Steve Munger’s lab researches:

  • Mechanisms of alimentary chemosensation
  • Extraoral chemoreceptors and the regulation of metabolism
  • Olfactory detection of social cues

He says, “Odors, pheromones and taste stimuli contain important information about the quality and nutrient content of food, the suitability of mates, and the presence of predators or competitors. To detect these diverse chemical cues animals employ several distinct populations of chemosensory cells in the nose, mouth and gut, each of which expresses specialized receptors, channels and transduction cascades, though the physiological consequences of this molecular diversity remain poorly understood. In our lab we are working to understand how diverse chemosensory transduction mechanisms, including different taste and olfactory receptors, contribute to chemosensory function, impact ingestive and social behaviors, and interact with hormonal systems that regulate metabolism, nutrient response and homeostasis.”

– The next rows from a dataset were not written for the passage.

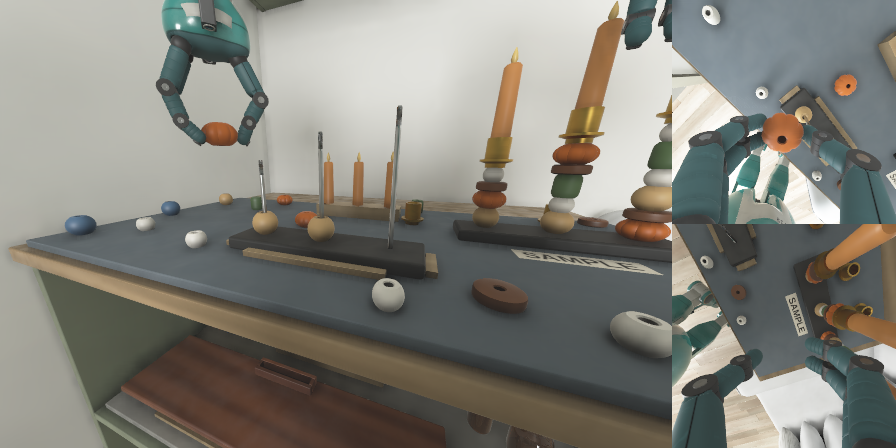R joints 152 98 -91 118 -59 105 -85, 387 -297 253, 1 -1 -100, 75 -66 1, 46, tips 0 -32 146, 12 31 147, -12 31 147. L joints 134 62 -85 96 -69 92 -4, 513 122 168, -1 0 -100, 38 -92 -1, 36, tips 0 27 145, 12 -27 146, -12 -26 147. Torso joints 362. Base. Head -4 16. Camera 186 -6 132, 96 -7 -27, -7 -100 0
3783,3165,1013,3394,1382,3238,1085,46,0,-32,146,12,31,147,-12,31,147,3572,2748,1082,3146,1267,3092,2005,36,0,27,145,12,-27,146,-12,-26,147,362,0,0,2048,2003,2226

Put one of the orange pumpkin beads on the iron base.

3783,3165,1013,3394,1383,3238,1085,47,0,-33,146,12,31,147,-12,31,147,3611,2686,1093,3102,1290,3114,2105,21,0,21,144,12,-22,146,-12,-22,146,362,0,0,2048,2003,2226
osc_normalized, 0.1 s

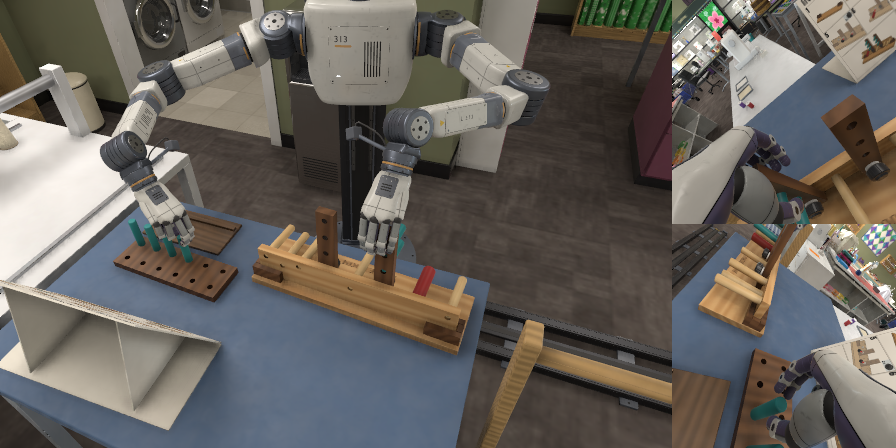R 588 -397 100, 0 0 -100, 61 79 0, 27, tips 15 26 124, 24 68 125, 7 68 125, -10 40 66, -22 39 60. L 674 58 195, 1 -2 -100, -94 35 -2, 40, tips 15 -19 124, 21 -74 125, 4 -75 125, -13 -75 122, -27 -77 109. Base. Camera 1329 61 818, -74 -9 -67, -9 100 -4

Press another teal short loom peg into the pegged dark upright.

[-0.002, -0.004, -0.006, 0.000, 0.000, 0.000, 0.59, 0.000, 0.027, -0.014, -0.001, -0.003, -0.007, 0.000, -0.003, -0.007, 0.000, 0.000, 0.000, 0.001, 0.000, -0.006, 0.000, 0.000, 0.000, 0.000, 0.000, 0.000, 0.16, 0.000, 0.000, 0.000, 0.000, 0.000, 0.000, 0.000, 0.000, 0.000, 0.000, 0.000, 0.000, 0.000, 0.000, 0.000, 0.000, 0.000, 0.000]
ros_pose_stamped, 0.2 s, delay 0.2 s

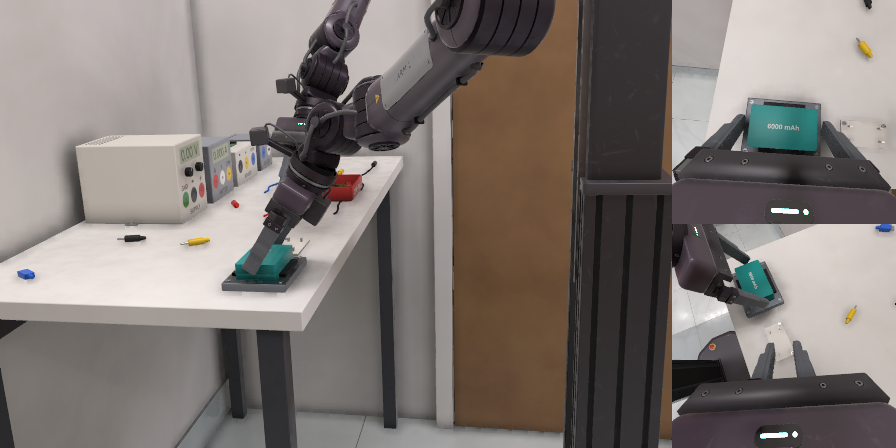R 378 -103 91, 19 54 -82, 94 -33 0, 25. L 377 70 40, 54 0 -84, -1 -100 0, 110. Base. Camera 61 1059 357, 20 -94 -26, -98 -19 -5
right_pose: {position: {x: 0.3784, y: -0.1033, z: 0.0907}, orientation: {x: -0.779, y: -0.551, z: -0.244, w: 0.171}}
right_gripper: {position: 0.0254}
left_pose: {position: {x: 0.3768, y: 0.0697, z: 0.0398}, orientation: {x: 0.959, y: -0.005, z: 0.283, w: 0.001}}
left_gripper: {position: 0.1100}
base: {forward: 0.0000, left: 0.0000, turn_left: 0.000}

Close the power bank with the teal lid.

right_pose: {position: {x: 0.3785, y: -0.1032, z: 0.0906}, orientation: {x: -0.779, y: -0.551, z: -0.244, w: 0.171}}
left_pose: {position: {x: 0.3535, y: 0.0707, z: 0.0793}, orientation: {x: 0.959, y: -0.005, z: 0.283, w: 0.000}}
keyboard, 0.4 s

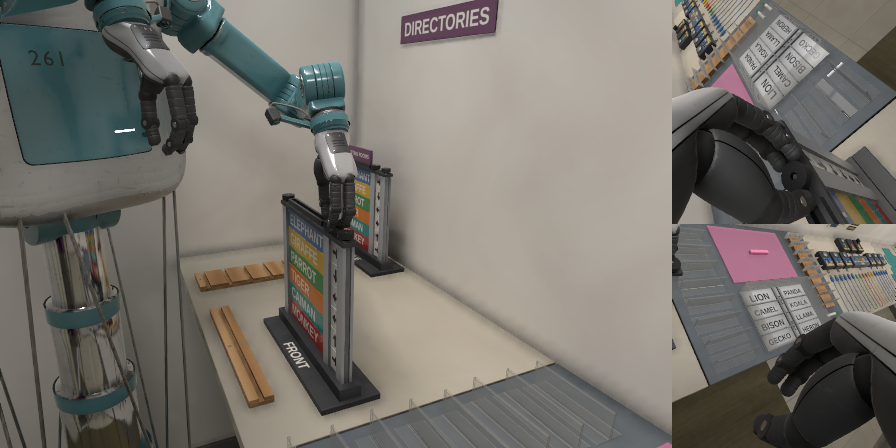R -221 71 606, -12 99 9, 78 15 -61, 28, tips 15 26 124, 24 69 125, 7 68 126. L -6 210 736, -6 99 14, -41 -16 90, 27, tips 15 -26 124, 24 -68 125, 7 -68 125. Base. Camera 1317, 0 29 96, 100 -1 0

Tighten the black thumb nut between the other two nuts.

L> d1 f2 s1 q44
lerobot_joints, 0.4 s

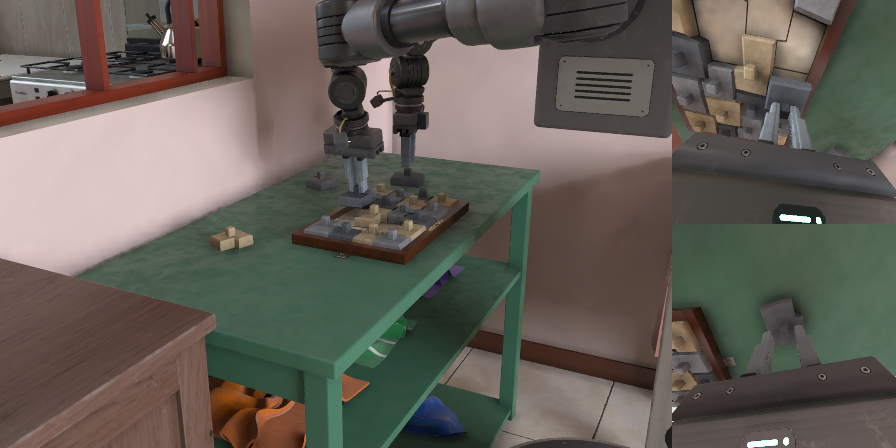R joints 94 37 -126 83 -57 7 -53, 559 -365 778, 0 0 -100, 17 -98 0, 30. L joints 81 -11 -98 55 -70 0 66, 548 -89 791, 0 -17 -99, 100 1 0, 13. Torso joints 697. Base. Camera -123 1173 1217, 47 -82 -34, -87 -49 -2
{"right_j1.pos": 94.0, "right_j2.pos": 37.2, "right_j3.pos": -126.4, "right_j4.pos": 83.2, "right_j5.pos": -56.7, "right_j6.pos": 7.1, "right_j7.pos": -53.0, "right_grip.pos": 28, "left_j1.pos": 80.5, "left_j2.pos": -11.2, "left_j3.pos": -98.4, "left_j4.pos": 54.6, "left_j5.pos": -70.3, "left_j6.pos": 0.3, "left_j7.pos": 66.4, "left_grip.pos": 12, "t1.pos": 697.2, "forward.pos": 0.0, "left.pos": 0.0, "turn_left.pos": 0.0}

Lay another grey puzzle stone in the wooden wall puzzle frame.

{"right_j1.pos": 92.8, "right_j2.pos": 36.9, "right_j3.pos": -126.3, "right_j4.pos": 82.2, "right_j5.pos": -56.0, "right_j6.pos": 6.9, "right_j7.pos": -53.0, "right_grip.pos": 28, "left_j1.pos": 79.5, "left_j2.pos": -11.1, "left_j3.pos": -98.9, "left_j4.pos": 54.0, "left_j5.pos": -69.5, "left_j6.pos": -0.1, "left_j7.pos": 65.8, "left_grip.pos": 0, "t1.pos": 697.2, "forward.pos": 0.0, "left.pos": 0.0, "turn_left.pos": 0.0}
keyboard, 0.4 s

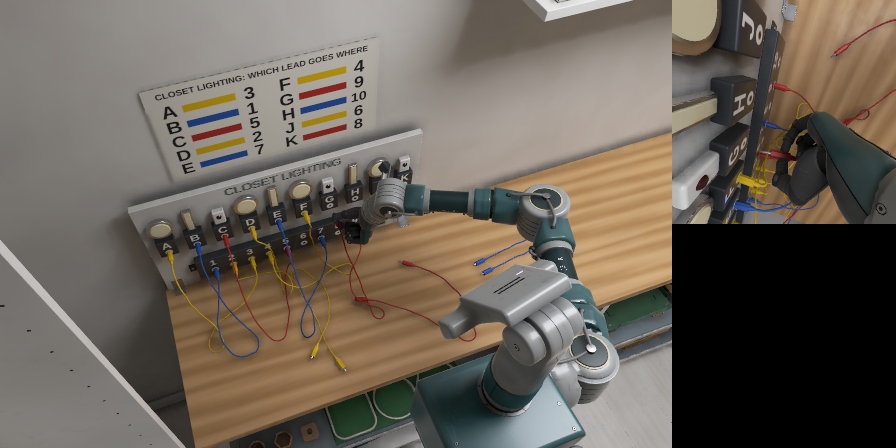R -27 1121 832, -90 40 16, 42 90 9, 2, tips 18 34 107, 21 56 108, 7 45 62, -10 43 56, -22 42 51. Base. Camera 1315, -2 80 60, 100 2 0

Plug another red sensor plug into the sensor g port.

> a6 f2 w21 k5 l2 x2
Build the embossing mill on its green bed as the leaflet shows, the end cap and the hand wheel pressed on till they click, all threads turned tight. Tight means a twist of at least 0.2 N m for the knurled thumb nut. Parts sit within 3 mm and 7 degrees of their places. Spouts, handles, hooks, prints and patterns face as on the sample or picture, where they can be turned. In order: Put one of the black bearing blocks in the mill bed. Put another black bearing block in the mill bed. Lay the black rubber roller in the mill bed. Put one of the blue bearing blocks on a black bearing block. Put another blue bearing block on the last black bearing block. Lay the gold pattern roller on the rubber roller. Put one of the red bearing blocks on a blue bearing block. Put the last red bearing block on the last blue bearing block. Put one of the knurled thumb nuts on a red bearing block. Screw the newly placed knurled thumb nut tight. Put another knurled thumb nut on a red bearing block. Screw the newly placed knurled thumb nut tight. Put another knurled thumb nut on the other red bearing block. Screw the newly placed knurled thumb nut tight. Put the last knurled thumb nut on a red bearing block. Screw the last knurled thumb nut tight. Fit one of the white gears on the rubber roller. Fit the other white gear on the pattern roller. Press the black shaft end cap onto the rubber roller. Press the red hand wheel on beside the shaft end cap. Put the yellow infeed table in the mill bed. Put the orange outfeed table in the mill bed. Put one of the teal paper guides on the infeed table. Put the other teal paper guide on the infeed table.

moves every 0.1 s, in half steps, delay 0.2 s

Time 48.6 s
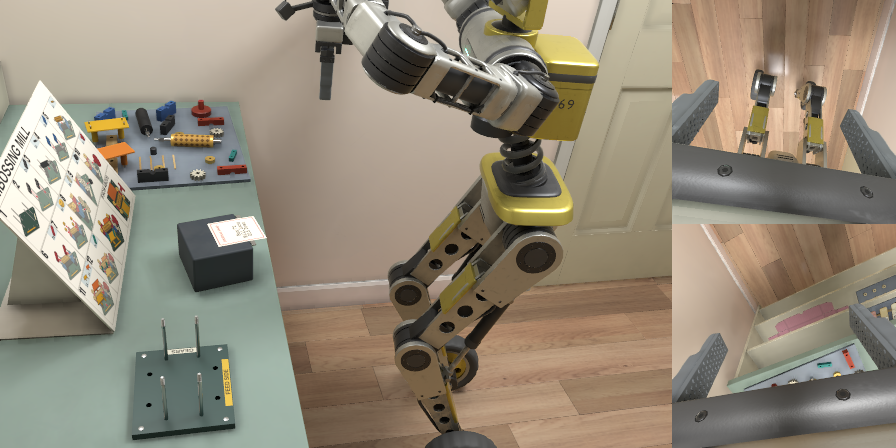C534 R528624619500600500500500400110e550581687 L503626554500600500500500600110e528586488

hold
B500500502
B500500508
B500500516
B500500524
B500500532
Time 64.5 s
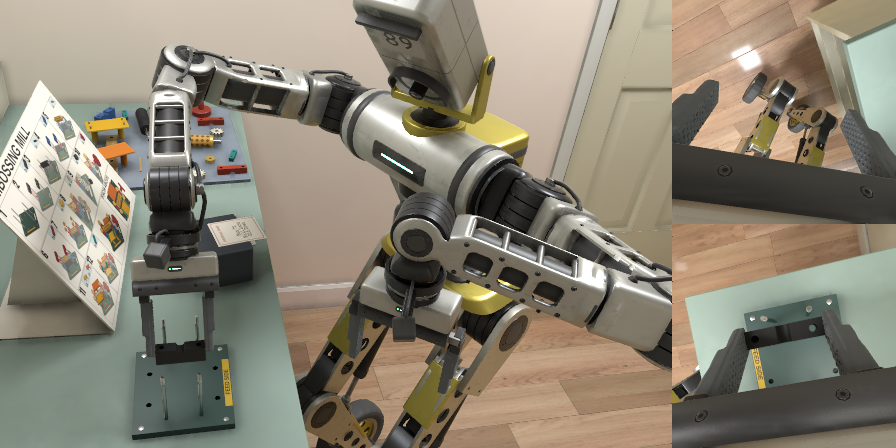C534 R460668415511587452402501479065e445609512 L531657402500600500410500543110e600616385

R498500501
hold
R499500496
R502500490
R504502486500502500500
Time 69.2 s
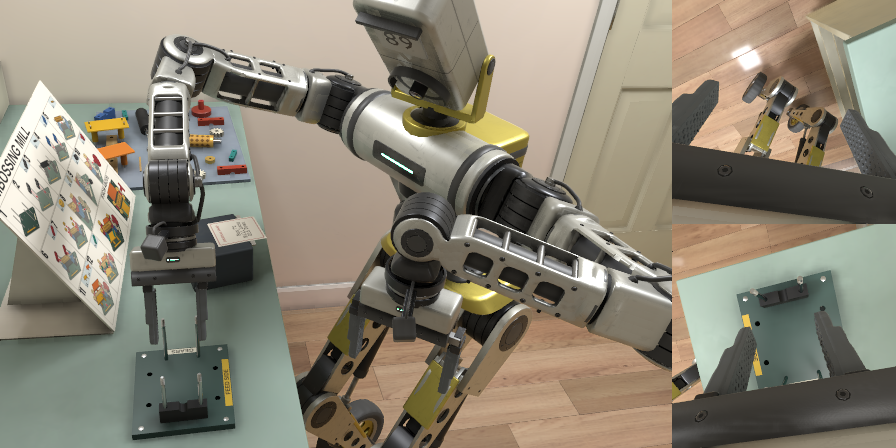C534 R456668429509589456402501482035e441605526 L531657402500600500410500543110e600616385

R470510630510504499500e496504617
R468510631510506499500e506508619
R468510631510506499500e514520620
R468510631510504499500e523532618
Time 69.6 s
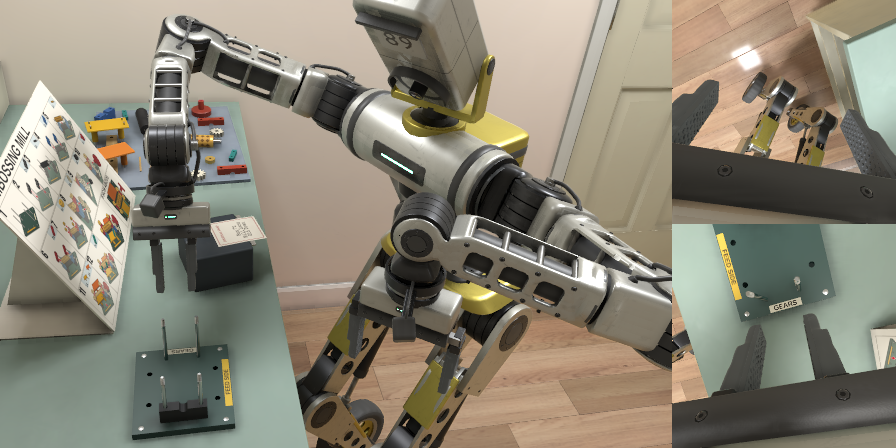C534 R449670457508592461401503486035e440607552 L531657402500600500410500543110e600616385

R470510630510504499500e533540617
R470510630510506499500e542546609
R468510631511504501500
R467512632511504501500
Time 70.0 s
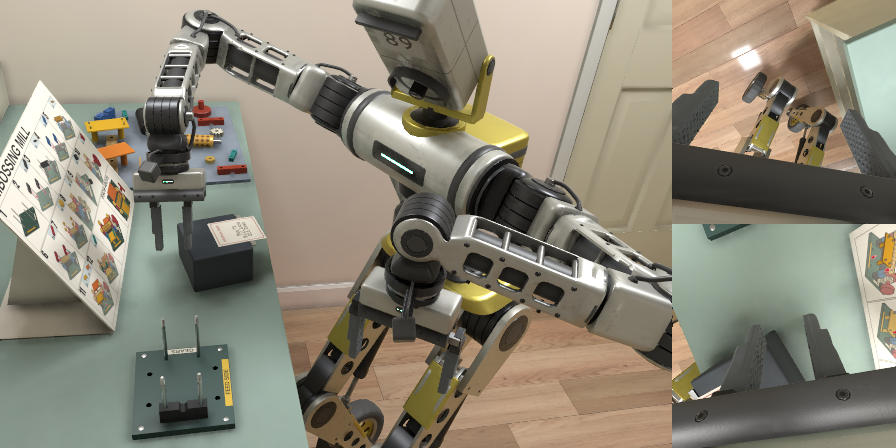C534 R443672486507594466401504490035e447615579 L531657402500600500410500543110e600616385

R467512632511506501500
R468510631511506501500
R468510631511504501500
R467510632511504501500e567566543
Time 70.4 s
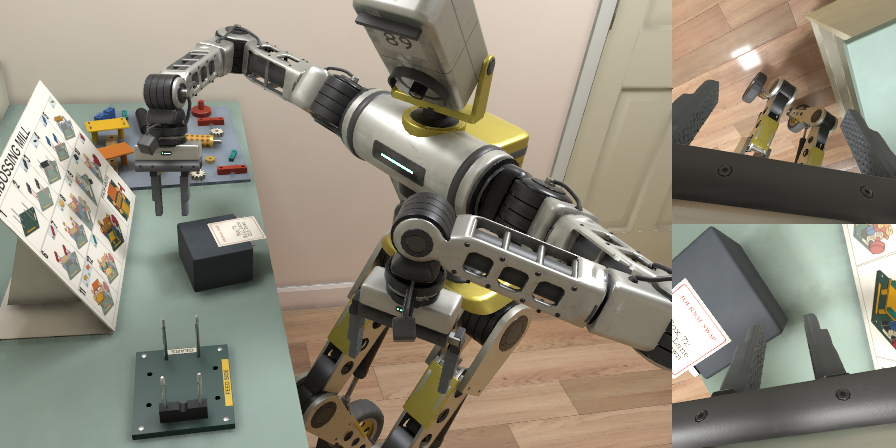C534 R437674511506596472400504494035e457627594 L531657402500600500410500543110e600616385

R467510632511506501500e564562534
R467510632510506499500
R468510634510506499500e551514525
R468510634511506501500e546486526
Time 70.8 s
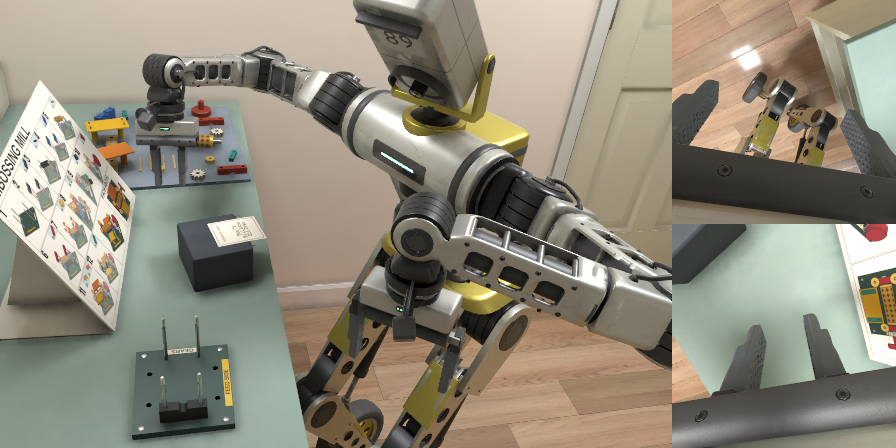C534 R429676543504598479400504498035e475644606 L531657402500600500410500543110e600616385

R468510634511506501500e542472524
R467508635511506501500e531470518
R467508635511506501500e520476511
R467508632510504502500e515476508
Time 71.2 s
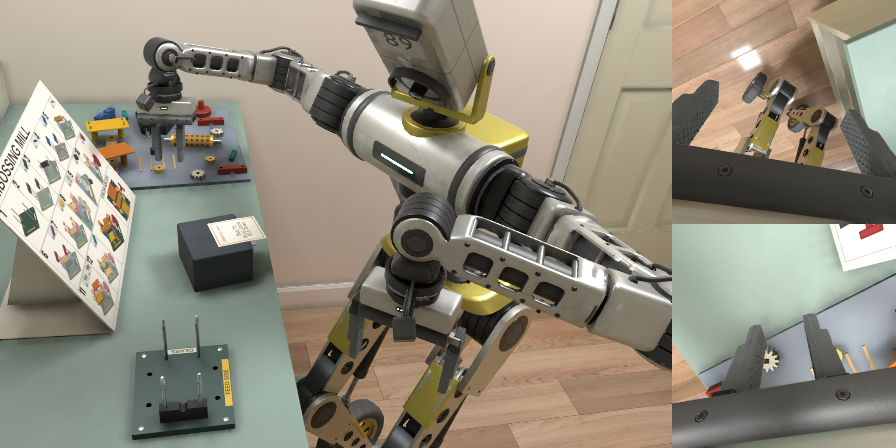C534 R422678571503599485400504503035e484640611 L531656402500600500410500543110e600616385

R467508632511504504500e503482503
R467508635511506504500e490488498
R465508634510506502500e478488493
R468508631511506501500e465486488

From his website: “Sensory cells in the mouse taste bud labeled for different signaling molecules.”

The Papke Lab

Roger Papke says on his website, “Electrophysiology has long been considered one of the more esoteric aspects of neuroscience; invisible ion channels are probed with miraculously selective drugs to determine their effects on the ephemeral electrical signals of brain cells. We know that this bioelectricity is the very essence of the nervous system but, studied with only the most sophisticated equipment capable of measuring small numbers of charged particles as they traverse cell membranes at time scales faster than a blink of an eye, we see only the ghosts of its true dynamic vitality, frozen in small snapshots on oscilloscopes or computer screens. We seek to revitalize these spirits and with our accumulating understanding of cellular function and disease identify specific ion channels and neurotransmitter receptors as therapeutic targets.”

The Wesson Lab

On his website, Dan Wesson, Ph.D., says, “Here in the Wesson Lab, we explore the neural processing of sensory information in the context of behavior. This line of questioning provides an ideal platform to test specific hypotheses regarding the neural basis of sensory dysfunction in neurological disorders, including dementias and addiction, wherein sensory processing is aberrant. To accomplish these major goals, we utilize a variety of methods ranging from multi-site electrophysiological recordings from defined brain structures to cutting-edge operant behavioral assays, some of which we perform in viral/genetic models with precise neural perturbations.”

Picture of members in Wesson Lab
Dan Wesson, Ph.D., is joined by members of his laboratory.